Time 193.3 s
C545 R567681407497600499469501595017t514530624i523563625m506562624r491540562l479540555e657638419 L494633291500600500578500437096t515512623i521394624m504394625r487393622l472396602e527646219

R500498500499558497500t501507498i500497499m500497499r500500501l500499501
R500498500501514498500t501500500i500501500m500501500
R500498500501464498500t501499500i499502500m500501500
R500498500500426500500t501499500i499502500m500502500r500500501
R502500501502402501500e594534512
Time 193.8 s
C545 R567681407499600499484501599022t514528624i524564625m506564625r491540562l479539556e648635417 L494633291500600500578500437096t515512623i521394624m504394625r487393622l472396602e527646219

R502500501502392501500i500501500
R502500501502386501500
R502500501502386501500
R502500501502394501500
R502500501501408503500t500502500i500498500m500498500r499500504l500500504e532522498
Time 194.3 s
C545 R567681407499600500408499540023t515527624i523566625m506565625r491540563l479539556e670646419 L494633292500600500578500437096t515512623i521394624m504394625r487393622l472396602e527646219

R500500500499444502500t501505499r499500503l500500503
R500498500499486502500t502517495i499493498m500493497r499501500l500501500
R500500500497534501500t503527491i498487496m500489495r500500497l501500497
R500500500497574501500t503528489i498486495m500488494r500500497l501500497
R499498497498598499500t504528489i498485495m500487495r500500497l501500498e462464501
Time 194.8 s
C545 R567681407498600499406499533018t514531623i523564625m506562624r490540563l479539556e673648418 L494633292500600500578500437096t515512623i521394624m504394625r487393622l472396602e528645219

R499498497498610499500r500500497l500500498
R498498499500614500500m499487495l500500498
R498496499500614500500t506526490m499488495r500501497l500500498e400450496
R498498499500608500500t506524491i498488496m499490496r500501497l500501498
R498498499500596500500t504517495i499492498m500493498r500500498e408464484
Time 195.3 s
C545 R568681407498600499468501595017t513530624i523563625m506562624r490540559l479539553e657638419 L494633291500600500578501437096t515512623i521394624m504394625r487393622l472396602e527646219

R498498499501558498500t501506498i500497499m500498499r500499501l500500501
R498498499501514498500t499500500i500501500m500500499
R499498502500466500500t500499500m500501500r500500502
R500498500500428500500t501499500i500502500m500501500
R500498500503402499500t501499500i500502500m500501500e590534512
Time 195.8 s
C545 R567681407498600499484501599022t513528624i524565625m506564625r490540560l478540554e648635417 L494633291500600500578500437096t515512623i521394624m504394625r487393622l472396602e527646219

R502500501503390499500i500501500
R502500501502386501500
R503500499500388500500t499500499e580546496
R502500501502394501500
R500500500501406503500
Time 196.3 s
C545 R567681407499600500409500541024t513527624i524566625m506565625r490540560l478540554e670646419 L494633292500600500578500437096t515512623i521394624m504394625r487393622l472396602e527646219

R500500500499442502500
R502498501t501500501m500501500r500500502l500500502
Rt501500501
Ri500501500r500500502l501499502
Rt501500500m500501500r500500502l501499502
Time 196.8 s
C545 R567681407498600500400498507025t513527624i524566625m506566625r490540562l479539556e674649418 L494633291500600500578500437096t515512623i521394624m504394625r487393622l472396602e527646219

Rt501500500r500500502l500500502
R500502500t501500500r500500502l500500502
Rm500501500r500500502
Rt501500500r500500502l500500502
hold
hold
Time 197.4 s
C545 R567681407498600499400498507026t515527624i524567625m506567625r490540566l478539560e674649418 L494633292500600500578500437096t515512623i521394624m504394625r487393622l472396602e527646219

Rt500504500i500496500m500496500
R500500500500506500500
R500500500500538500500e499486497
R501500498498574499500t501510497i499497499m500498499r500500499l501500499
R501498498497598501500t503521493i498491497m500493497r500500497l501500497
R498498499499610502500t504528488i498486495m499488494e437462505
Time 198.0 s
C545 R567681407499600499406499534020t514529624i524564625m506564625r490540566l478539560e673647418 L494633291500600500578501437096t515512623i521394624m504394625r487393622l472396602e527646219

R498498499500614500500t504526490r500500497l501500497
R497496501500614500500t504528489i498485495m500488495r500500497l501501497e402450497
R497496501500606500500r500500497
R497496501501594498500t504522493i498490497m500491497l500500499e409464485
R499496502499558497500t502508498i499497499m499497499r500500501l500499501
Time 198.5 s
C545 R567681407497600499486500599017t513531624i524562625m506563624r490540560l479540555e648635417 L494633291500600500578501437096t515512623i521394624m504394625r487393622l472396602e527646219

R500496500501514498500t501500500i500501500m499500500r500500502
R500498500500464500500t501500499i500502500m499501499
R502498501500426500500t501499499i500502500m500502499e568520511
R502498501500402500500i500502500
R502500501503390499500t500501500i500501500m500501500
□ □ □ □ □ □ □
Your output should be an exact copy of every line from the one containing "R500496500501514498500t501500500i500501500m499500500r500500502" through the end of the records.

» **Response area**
R500496500501514498500t501500500i500501500m499500500r500500502
R500498500500464500500t501500499i500502500m499501499
R502498501500426500500t501499499i500502500m500502499e568520511
R502498501500402500500i500502500
R502500501503390499500t500501500i500501500m500501500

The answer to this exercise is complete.